Structs, Speed and refs.
Daniel Kozák" <kozzi11 at gmail.com>
Daniel Kozák" <kozzi11 at gmail.com>
Tue Oct 23 03:36:10 PDT 2012
Hi,
First of all, I think there is no difference in speed between
LargeStruct foo, too, temp;
temp = foo - too;
bar.func(temp);
and with func without ref.
How looks your opBinary(Right) method?
For eg. this works for me:
struct LargeStruct {
int x;
auto ref opBinary(string op)(LargeStruct rhs) if (op == "-") {
this.x = this.x - rhs.x;
return this;
}
}
class Bar {
void func(ref LargeStruct st) {}
}
void main(string[] args)
{
Bar bar = new Bar();
LargeStruct foo, too;
bar.func(foo - too);
}
However this will modify foo struct.
On Tuesday, 23 October 2012 at 09:44:06 UTC, Jakob Bornecrantz
wrote:
> Hey everybody!
>
> A bit of background; I'm porting some code over from D1 to D2
> and I ran into a bit of a problem.
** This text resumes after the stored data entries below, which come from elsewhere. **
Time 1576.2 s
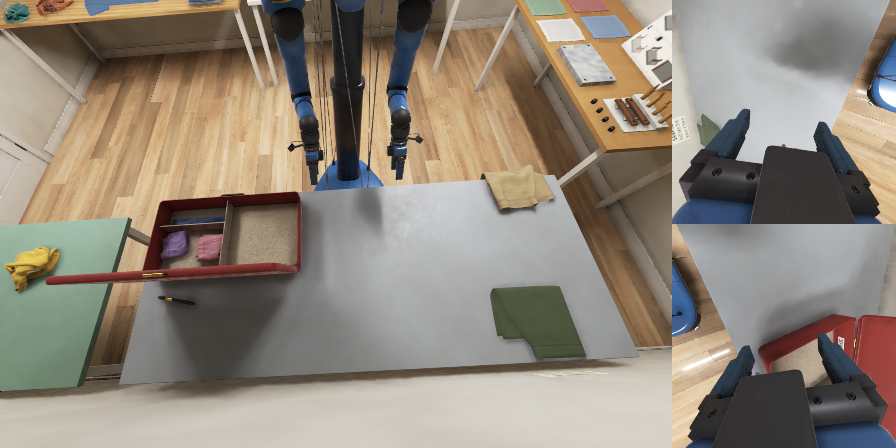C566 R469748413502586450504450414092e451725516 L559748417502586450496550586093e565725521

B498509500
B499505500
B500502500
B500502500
I have a bunch of code that
> looks something like this:
>
> class Bar : Other {
> override void func(ref LargeStruct st) {}
> }
>
> Bar bar;
> LargeStruct foo, too;
> bar.func(foo - too);
>
> This compiles just fine in D1 but no longer in D2. Because the
> temp created by "foo - too" is not a lvalue apparently. I don't
> want to remove the "ref" storage type because i still want it
> to be fast. And I rather have neater looking code vs:
>
> LargeStruct foo, too, temp;
> temp = foo - too;
> bar.func(temp);
>
> One solution is to turn "in" structs into pass by reference, eg
> const ref, but not require lvalue semantics at the call site?
>
> Cheers, Jakob.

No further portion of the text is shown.